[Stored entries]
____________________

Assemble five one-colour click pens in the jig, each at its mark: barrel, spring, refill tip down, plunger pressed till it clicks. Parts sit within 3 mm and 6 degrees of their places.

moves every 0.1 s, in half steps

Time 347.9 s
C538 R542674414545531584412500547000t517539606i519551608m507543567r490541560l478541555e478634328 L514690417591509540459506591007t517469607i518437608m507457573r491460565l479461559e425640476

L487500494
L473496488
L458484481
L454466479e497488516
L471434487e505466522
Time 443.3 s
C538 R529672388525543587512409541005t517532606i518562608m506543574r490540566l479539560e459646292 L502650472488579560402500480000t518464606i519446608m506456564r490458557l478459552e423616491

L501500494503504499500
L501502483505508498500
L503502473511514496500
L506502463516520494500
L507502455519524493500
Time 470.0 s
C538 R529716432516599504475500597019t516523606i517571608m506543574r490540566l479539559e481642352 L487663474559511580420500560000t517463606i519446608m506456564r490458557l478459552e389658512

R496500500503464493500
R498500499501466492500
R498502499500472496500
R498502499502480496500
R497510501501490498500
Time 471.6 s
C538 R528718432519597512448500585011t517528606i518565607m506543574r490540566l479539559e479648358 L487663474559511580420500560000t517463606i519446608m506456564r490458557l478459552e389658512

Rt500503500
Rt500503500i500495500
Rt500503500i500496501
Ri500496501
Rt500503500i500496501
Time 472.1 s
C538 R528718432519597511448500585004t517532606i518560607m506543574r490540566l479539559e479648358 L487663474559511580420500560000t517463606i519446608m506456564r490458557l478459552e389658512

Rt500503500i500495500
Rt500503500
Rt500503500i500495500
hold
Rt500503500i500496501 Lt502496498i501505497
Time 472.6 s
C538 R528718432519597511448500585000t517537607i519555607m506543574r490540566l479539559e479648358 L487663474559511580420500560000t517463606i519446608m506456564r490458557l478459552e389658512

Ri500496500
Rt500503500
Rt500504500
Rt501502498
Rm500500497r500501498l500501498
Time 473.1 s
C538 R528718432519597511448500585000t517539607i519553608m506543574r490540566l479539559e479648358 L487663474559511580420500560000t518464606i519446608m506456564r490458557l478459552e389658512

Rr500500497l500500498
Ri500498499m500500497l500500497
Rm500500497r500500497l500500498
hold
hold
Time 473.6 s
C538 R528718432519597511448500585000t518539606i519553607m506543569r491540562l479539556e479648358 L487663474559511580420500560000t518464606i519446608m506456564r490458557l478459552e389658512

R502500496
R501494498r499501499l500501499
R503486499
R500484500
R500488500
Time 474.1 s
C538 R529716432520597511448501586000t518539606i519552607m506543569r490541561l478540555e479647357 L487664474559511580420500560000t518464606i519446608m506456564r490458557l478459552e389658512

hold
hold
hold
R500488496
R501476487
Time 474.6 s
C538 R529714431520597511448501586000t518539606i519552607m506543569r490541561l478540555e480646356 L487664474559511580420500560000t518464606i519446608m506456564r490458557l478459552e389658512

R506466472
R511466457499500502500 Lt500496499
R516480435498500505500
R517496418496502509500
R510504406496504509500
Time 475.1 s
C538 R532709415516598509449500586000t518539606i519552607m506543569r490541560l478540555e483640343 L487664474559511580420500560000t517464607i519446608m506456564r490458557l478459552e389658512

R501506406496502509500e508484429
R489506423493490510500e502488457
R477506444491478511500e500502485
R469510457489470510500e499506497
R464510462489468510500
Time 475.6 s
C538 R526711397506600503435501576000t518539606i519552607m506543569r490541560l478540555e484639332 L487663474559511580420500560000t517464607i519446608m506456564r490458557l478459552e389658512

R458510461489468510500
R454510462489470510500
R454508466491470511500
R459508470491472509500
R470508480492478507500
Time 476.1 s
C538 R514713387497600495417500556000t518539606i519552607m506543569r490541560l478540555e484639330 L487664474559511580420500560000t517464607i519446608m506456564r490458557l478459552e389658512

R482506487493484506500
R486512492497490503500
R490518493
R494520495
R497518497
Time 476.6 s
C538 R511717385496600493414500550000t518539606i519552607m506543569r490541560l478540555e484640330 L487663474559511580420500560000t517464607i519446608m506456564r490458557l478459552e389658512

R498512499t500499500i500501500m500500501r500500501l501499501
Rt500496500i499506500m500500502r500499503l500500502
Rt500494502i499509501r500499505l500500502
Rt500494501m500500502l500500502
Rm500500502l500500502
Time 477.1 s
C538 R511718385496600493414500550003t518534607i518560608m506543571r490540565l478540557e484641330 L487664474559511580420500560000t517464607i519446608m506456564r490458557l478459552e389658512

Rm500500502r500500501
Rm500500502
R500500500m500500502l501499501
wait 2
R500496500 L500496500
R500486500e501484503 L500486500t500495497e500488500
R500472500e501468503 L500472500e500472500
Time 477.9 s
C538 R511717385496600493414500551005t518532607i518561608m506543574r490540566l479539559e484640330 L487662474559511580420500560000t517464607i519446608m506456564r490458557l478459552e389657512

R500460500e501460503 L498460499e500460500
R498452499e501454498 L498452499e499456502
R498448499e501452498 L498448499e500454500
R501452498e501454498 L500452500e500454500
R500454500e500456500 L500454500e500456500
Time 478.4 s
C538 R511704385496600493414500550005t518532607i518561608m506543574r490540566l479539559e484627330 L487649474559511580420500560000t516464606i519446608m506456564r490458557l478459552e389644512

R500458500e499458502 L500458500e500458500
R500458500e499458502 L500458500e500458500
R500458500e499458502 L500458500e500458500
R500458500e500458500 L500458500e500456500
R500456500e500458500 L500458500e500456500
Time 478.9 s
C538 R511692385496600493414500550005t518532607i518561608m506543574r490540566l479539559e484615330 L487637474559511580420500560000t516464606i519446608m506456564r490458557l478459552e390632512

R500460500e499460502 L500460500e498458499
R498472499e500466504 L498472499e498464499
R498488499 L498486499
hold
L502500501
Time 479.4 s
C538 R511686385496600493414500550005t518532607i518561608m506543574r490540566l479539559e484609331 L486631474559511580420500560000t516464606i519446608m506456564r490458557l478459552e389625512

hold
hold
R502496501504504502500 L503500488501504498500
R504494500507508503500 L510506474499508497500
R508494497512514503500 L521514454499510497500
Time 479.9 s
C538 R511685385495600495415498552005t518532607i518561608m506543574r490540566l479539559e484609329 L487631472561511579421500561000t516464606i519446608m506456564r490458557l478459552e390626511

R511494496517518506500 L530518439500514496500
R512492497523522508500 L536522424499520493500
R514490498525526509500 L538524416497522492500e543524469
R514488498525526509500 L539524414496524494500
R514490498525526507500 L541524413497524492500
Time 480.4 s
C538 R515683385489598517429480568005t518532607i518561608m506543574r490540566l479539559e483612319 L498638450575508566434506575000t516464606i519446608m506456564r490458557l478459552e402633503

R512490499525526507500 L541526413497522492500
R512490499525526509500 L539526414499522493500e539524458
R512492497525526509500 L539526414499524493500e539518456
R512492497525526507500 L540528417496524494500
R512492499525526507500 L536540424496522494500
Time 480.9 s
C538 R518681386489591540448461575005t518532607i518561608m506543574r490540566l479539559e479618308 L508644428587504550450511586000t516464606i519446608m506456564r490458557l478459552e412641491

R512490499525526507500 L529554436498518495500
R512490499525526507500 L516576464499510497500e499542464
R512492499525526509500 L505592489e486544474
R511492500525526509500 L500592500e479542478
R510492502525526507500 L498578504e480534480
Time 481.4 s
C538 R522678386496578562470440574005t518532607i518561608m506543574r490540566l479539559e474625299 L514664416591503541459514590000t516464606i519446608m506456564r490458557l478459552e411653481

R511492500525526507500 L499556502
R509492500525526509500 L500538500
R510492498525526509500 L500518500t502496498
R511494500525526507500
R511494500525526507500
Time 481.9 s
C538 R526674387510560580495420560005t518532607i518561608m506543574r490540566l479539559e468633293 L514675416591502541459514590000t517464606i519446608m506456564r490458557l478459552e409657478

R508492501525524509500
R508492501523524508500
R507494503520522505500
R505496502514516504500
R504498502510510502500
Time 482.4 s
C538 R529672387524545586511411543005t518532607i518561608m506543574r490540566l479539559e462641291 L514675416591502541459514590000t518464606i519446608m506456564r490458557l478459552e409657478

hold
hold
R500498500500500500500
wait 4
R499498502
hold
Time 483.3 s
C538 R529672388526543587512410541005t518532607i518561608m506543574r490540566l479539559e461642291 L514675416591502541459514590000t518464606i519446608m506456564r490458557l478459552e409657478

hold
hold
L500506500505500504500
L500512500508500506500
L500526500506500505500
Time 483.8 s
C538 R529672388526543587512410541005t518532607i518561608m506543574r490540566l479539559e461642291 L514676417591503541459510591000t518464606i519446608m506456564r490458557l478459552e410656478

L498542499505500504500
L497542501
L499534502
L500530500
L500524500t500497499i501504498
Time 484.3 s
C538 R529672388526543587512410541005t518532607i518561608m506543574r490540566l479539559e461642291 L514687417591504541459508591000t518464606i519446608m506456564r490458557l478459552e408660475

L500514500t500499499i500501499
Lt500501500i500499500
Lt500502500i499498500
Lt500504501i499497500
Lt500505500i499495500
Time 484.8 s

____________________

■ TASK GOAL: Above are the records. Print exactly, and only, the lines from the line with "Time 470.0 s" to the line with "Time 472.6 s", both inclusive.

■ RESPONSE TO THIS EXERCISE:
Time 470.0 s
C538 R529716432516599504475500597019t516523606i517571608m506543574r490540566l479539559e481642352 L487663474559511580420500560000t517463606i519446608m506456564r490458557l478459552e389658512

R496500500503464493500
R498500499501466492500
R498502499500472496500
R498502499502480496500
R497510501501490498500
Time 471.6 s
C538 R528718432519597512448500585011t517528606i518565607m506543574r490540566l479539559e479648358 L487663474559511580420500560000t517463606i519446608m506456564r490458557l478459552e389658512

Rt500503500
Rt500503500i500495500
Rt500503500i500496501
Ri500496501
Rt500503500i500496501
Time 472.1 s
C538 R528718432519597511448500585004t517532606i518560607m506543574r490540566l479539559e479648358 L487663474559511580420500560000t517463606i519446608m506456564r490458557l478459552e389658512

Rt500503500i500495500
Rt500503500
Rt500503500i500495500
hold
Rt500503500i500496501 Lt502496498i501505497
Time 472.6 s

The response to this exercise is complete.